Please contact Zhan Yu at [email protected] with any queries and discount codes regarding this Article Collection.

Please be sure to select "Additive Manufacturing for Next-Generation Multifunctional Metamaterials" from the drop-down menu in the submission system.

Dr. Zhendong Li is a Research Fellow at Central South University and is currently engaged full-time in the Department of Mechanical Engineering at the National University of Singapore through an ongoing research project. His work centers on architected and multifunctional materials, with a particular focus on hierarchical, bio-inspired, and non-conventional designs, advanced additive manufacturing techniques, and the investigation of coupled physical properties.

Prof. Abu Al-Rub is currently the Leader of ADAM (Advanced Digital & Additive Manufacturing) Group and Professor of Mechanical Engineering at Khalifa University. He has been a Professor at Texas A&M University. Professor Abu Al-Rub primary research field of interests are in employing digital design and 3D printing for creating multifunctional architected materials and composites for various engineering applications. He has published one book, 6 patents in additive manufacturing, and over 300 publications. He has served as the principle/co-principal investigator of more than 30 projects; he is responsible for more than $36Million.
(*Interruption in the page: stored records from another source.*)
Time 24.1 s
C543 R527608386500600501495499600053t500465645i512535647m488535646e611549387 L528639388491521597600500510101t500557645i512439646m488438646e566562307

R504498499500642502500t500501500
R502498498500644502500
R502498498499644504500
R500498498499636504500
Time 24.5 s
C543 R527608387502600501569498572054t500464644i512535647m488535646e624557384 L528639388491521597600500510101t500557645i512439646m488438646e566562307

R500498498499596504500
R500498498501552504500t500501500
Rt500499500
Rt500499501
Dr. Biwei Deng is the Principal Investigator (PI) of the Laser Micro-Nano Manufacturing and Metrology Research Group at Yongjiang Laboratory. His research focuses on the design and manufacturing of novel mechanical metamaterials, including innovative structural designs towards extreme mechanics, two-photon polymerization fabrication of micro-nano scale metamaterials, in-situ multiphysical characterization, etc.
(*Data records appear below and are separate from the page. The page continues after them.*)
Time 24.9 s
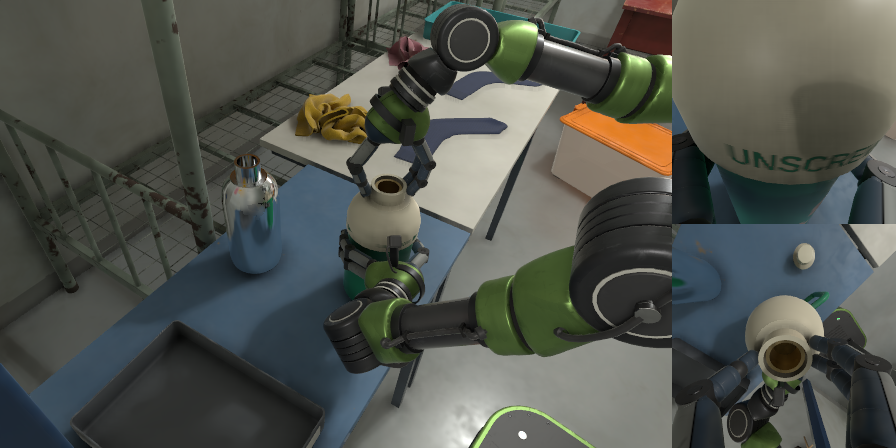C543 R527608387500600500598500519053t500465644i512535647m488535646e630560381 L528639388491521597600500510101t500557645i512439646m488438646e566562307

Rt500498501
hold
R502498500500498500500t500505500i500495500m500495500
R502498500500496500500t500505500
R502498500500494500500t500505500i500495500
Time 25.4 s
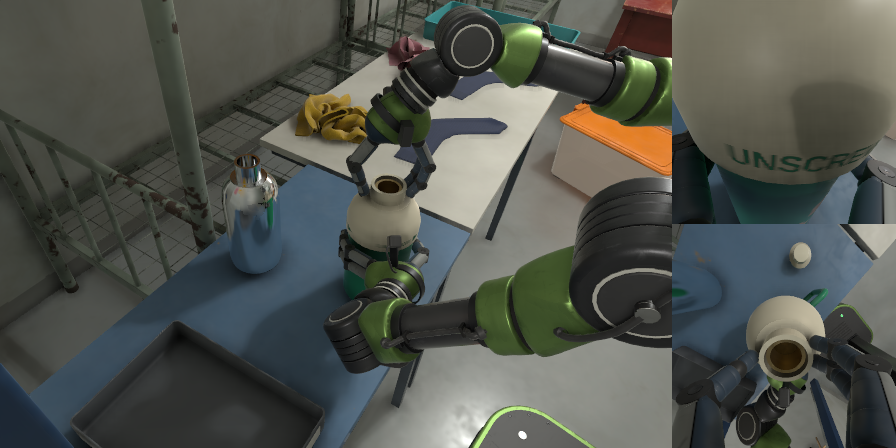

Dr. Xinxin Wang is a Research Fellow at Central South University. His research focuses on mechanical metamaterials, with emphasis on the structural design, additive manufacturing, and performance characterization of novel structural materials, as well as the exploration of complex mechanical properties of composite multifunctional materials.

Dr. Sibo Huang received his Ph.D. in Mechanical Engineering from The Hong Kong Polytechnic University in 2022. He is currently a Postdoctoral Fellow at City University of Hong Kong. His research focuses on acoustic functional materials, including noise control, coupled-resonance modulation, sound emission modulation, and acoustic energy harvesting.